I remember him back in that creepy room in New Dallas. How he touched my shoulder, and I felt electrical shocks. I didn't know what to make of it then, and I still don't. But I sense that he possesses some final kind of weapon that he wants to unleash on us.
“Keep your distance!” I yell, as the three of us keep backing away from him. The bullets aren't slowing him.
And then he yanks off one of his gloves and flings it to the concrete. I see that his hand is missing. In its place is a steel prosthetic, with lead-coated robotic fingers. He pulls off the other glove, revealing the same.

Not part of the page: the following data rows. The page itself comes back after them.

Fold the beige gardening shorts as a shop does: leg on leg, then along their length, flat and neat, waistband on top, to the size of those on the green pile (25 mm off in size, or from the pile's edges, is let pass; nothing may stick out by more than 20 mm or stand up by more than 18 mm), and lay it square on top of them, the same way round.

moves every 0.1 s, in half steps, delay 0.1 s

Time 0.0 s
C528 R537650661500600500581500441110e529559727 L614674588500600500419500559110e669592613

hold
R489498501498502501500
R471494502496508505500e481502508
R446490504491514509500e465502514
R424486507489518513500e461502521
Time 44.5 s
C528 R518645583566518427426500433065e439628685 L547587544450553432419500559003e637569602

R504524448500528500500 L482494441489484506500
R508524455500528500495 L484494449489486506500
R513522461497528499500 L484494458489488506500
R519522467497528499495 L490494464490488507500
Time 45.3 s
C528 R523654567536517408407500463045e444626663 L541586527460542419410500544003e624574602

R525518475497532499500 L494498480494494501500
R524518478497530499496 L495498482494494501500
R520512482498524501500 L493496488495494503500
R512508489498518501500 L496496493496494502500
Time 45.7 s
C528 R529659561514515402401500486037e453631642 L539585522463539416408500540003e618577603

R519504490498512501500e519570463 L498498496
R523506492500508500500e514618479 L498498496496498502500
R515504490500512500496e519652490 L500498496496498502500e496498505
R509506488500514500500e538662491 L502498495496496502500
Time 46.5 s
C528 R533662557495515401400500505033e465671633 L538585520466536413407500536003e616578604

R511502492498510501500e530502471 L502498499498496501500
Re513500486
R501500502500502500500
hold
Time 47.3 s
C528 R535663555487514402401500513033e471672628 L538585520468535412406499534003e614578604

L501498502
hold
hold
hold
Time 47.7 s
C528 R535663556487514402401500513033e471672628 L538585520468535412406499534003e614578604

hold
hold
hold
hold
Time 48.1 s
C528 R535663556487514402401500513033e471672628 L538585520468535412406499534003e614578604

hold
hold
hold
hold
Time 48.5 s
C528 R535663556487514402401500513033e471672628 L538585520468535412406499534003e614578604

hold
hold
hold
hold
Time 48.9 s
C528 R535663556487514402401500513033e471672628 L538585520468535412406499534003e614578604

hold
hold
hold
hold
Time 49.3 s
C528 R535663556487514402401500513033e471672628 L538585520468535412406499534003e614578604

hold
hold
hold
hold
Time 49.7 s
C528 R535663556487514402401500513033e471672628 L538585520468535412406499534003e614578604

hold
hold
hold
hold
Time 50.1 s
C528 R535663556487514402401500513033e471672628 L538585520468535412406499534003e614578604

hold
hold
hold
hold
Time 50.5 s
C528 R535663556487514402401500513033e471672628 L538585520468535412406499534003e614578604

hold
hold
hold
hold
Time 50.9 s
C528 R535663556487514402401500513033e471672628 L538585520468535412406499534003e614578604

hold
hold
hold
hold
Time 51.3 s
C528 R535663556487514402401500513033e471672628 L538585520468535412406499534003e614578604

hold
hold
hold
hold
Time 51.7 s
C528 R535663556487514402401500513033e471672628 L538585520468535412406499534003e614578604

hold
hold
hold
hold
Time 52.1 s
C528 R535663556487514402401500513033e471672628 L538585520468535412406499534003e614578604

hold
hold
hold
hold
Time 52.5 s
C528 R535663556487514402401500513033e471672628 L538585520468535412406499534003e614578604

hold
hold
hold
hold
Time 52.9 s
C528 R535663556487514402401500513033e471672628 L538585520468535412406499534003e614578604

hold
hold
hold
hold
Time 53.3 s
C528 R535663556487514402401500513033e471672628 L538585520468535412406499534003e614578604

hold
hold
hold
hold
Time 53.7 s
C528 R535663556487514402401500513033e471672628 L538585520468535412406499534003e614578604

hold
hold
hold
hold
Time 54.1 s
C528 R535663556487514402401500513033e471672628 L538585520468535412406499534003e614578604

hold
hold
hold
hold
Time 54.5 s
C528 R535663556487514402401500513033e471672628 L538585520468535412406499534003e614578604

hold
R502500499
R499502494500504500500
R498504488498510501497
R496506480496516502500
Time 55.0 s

Both his hands have been hacked off and replaced, like a cyborg.
A bullet pings off one of his metal fingertips.
Everyone is yelling and screaming.
Liam manages to hit him in the neck with a round, and the minister drops down to one knee in the street. He keeps holding his metal hands above his head. And he keeps smiling.
“You will never win!” he calls out with his final breath, as he touches his metal hands together. “The UNA will live forever!”
Instantly there's a huge roar of sound, as the street buckles underneath us. I lose my balance and fall down. It's like an earthquake is beginning. The ground is shaking and it won't stop.
Minister Hiram collapses. His metal hands have clearly acted as a detonation switch. When he touched them together, it began a chain reaction of explosions under the city streets.
“They must have put bombs underground!” Liam calls out. Everyone is screaming. I see buildings shaking. The noise becomes a deafening roar. It's like the city is self-destructing.
“Run!” I cry out. We start racing away, trying to find safety. Huge openings appear in the street, like massive sinkholes. I see people falling down into them, to their deaths. Bits of debris start toppling from buildings, as windows explode from the vibrations.